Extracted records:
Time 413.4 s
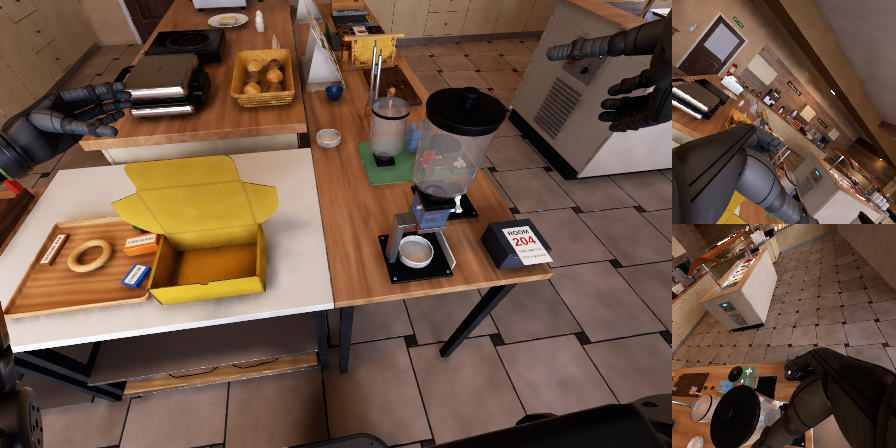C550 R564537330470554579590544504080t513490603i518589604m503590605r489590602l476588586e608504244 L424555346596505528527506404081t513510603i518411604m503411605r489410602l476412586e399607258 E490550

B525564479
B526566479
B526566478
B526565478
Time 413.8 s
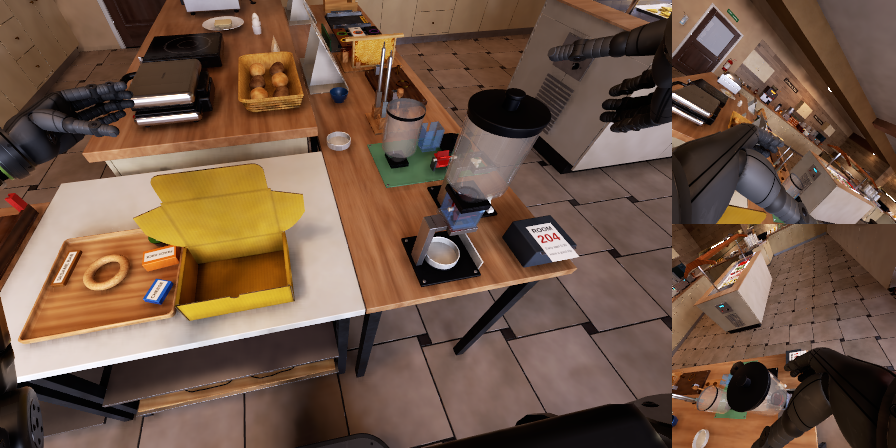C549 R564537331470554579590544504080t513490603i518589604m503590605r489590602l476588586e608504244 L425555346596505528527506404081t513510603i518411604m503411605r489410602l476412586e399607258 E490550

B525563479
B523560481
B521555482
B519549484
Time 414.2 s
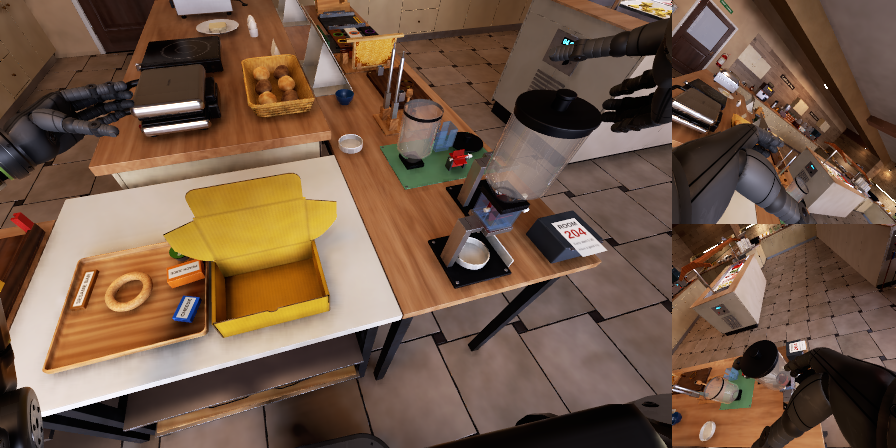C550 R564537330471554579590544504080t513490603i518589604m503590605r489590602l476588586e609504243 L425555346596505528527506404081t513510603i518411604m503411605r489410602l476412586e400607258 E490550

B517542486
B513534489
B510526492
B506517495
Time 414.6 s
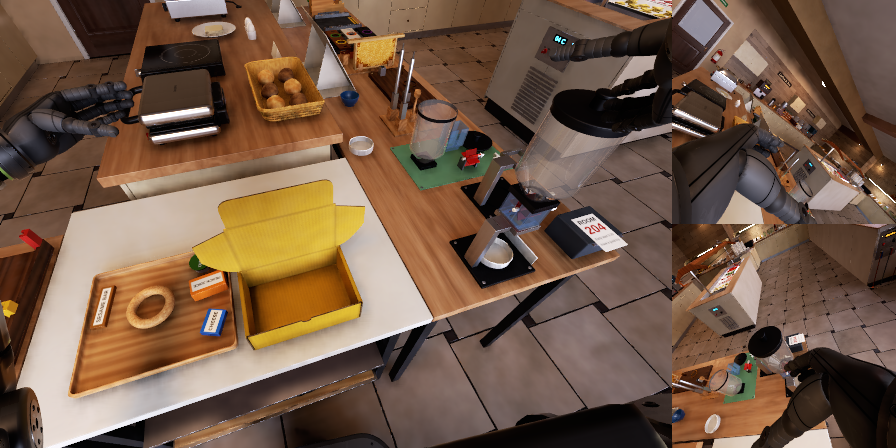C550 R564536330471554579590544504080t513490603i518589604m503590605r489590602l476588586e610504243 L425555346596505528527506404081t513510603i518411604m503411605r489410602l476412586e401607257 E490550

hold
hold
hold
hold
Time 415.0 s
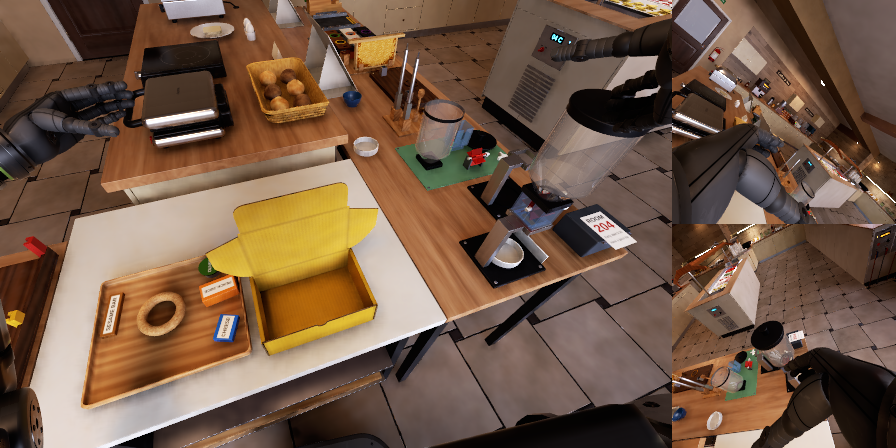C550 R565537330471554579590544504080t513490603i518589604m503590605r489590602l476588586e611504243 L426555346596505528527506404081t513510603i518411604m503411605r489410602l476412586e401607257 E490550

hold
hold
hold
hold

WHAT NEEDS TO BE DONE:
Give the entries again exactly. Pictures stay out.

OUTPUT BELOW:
Time 413.4 s
C550 R564537330470554579590544504080t513490603i518589604m503590605r489590602l476588586e608504244 L424555346596505528527506404081t513510603i518411604m503411605r489410602l476412586e399607258 E490550

B525564479
B526566479
B526566478
B526565478
Time 413.8 s
C549 R564537331470554579590544504080t513490603i518589604m503590605r489590602l476588586e608504244 L425555346596505528527506404081t513510603i518411604m503411605r489410602l476412586e399607258 E490550

B525563479
B523560481
B521555482
B519549484
Time 414.2 s
C550 R564537330471554579590544504080t513490603i518589604m503590605r489590602l476588586e609504243 L425555346596505528527506404081t513510603i518411604m503411605r489410602l476412586e400607258 E490550

B517542486
B513534489
B510526492
B506517495
Time 414.6 s
C550 R564536330471554579590544504080t513490603i518589604m503590605r489590602l476588586e610504243 L425555346596505528527506404081t513510603i518411604m503411605r489410602l476412586e401607257 E490550

hold
hold
hold
hold
Time 415.0 s
C550 R565537330471554579590544504080t513490603i518589604m503590605r489590602l476588586e611504243 L426555346596505528527506404081t513510603i518411604m503411605r489410602l476412586e401607257 E490550

hold
hold
hold
hold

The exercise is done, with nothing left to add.